Let’s face reality: It’s hard to predict homebuying trends right now. Higher interest rates are keeping many prospective homebuyers, both first-time and existing, from entering the market.
In fact, Zillow predicts rising mortgage rates will further decrease affordability on top of an already supply-constrained and high-priced housing market. In this environment, mortgage originators can’t afford to utilize antiquated practices to attract business, such as random marketing to select groups or even cold calling.
There’s a better way. Originators should employ robust data analytics to remain viable and secure more leads.
Marketing to prospective borrowers in a dynamic environment such as this can present a serious challenge for originators. Budgets are limited and marketing efforts must increasingly be tailored to the persons or demographics most likely to engage.
Consider this: Bank of America’s 2018 Fall Homebuyer Insights Report indicates 72 percent of millennials prioritize owning a home. Roughly 37 percent of millennials actually own homes, however.
Likewise, current homeowners are seeing their properties filled with more equity than ever, but Bank of America also predicts that originations of home equity lines of credit (HELOCs) will remain flat, citing rising rates and homeowner hesitancy toward this resource.
What does this mean? It means the desire to buy homes and the possibility of opening a HELOC is there for clients, but they are hesitating to act. In other words, an originator can invest a great deal of time talking to a prospective borrower about their desire to move, renovate, etc., but may ultimately fail in getting them to act due to this hesitancy.
To help avoid this trap, originators need to work smarter, not harder, meaning it’s vital to utilize aggregated data (either proprietarily sourced, or from a third-party provider) to identify the appropriate group to engage and which products they’re interested in.
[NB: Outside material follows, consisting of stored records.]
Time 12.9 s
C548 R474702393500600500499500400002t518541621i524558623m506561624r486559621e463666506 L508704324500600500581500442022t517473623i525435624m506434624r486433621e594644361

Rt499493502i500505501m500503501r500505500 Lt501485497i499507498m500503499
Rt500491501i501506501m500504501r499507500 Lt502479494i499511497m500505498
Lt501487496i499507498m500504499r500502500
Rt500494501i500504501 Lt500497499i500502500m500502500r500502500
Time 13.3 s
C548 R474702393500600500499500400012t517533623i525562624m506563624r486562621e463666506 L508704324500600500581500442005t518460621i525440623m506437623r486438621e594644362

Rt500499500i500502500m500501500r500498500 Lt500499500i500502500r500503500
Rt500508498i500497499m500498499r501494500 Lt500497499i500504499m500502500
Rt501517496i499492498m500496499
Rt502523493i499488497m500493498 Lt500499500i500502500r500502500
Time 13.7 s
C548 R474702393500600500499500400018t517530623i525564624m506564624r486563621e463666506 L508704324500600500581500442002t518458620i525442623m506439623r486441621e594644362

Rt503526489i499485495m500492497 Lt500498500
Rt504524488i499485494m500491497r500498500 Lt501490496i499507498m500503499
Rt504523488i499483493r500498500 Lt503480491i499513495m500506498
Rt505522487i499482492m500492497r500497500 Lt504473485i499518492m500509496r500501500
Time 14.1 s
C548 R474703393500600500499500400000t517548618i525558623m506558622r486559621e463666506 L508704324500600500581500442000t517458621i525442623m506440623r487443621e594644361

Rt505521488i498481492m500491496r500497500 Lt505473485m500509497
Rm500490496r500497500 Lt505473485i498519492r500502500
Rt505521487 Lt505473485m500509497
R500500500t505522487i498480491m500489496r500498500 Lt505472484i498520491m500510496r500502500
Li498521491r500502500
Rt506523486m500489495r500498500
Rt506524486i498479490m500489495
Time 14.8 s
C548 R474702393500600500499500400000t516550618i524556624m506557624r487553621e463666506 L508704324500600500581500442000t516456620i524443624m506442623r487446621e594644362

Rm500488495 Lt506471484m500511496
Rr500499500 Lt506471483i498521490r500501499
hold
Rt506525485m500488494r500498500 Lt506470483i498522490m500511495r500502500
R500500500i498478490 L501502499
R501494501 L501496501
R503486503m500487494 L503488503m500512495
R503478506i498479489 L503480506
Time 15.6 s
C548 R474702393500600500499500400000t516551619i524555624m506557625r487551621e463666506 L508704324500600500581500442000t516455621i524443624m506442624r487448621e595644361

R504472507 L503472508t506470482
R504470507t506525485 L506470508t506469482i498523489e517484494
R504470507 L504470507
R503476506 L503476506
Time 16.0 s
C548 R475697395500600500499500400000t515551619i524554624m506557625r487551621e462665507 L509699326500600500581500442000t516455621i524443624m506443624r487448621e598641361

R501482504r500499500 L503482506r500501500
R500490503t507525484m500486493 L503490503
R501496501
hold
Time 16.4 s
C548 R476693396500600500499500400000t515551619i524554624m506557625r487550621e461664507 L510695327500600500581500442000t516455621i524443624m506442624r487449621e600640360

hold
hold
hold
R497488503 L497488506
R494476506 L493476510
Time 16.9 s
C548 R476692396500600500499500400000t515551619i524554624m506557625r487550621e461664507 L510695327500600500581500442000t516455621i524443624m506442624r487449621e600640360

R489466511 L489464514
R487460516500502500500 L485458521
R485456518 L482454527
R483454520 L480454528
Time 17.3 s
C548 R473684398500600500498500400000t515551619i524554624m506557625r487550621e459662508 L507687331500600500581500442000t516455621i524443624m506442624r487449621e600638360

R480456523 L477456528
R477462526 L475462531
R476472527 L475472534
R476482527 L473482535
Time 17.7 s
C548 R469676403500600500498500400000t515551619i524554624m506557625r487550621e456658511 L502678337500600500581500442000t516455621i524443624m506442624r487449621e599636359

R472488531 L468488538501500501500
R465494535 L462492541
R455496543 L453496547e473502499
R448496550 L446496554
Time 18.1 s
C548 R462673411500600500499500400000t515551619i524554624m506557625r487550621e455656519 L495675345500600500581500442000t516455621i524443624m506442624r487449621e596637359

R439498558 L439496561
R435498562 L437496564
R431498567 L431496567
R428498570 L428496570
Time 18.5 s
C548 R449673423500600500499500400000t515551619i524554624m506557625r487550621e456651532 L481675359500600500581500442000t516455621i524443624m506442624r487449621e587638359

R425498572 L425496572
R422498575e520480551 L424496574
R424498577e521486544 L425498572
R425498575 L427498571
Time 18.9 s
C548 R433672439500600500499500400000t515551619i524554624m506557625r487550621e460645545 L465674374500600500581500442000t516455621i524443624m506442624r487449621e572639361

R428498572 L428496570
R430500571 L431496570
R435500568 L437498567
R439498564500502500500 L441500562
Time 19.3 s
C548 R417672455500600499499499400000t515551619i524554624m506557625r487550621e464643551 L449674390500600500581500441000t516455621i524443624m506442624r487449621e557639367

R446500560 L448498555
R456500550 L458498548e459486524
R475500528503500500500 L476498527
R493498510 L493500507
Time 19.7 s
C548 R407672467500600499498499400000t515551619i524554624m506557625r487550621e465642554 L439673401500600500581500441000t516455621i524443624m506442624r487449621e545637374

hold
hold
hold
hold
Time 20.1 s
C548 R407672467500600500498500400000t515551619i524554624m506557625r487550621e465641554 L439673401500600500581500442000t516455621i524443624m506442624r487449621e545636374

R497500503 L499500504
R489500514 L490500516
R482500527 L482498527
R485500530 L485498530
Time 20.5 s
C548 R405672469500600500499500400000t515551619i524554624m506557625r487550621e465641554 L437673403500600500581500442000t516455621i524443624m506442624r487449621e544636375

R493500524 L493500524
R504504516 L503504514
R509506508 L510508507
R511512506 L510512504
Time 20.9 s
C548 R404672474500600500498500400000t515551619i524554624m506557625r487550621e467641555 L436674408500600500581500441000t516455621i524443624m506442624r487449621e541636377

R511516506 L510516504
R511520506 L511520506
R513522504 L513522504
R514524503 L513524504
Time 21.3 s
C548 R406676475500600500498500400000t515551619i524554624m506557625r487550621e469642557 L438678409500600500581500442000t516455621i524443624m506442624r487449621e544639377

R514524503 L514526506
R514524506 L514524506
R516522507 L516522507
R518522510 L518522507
Proper lead-generation modeling entails giving each lead a unique customer score. The higher the score, the more likely the lead will apply for a mortgage. By leveraging these insights, an originator better identifies a borrower with a stronger propensity to engage in the lending process.
Sounds great, but how does an originator do this? What data is used to make these determinations? For starters, originators must decide if they choose to model data to attract borrowers looking for first mortgages, second mortgages, refinances or HELOCs. Once selected, proper modeling aggregates data down to a trend-specific level.
During this process, patterns within a particular geographic area are examined and compounded with wealth and assets for further analysis. This data is then studied at the property level.
After the models are generated, leads are vetted using the unique customer score. Scores that range in the top 10, 15 or 20 percent are more likely to express interest in the modeled loan product.
If the best data is used, originators can see up to three times more mortgage applicants than they would through reaching out to a perceived group of prospects without data, or even cold calling previous borrowers who may be ready to move, refinance or renovate.
Of course, the data utilized in this process must be aggregated to omit factors in protected areas such as ancestry or lineage, age, gender, medical condition or military status. Leveraging this data may have regulatory concerns and an originator should exercise caution.
Lending is about marketing to and actively engaging with borrowers. As such, lenders and originators should strongly consider leveraging technology in smarter, more effective ways when it comes to their marketing processes.
Proper lead-generation data-analytics modeling has a capability to empower the originator’s experience in a similar manner to the technology that creates a positive borrower experience. Whether it’s for a first-time homebuyer, new homebuyer, or a homeowner looking to refinance or take out a HELOC, the appropriate modeling and continuous evaluation of the data is enough to make a substantial difference for an organization.
Overall, leveraging better data analytics helps lenders and originators better market their products and, ultimately, increase sales. Take note at the industry’s current trend toward creating a frictionless, streamlined approach for the borrower experience.
There’s so much excitement about enhancing the borrower’s lending experience through better “digital-first” technology, but the conversation is almost nonexistent when it comes to attracting these borrowers in the first place through better technology. If we don’t identify the most-qualified borrowers through greater data analysis, we lose the opportunity to ever facilitate the improved borrower experience.
The mortgage industry is in a dynamic state right now. Most agree that the housing market is flat and is failing to show any signs of improvement in the near term. Interest rates are expected to continue to rise in 2019, meaning lenders and originators need to continue to remain agile.
There are mixed conversations, however, relative to an increase in home equity lending, home pricing and more. One thing is certain: To remain viable in such a tepid environment, originators must have the foresight to understand each type of borrower and homeowner in order to engage — proactively and appropriately — and remain competitive.
To do this, originators will need to rely heavily on technology to better identify the homeowners they need to attract. Originators also need to engage the few new and first-time buyers looking at purchasing homes.
The good news is that there is a very strong appetite within the lending community for this type of technology. As originators turn to better leveraging this information to help target their key demographic, they stand a great chance of being successful in this lending environment.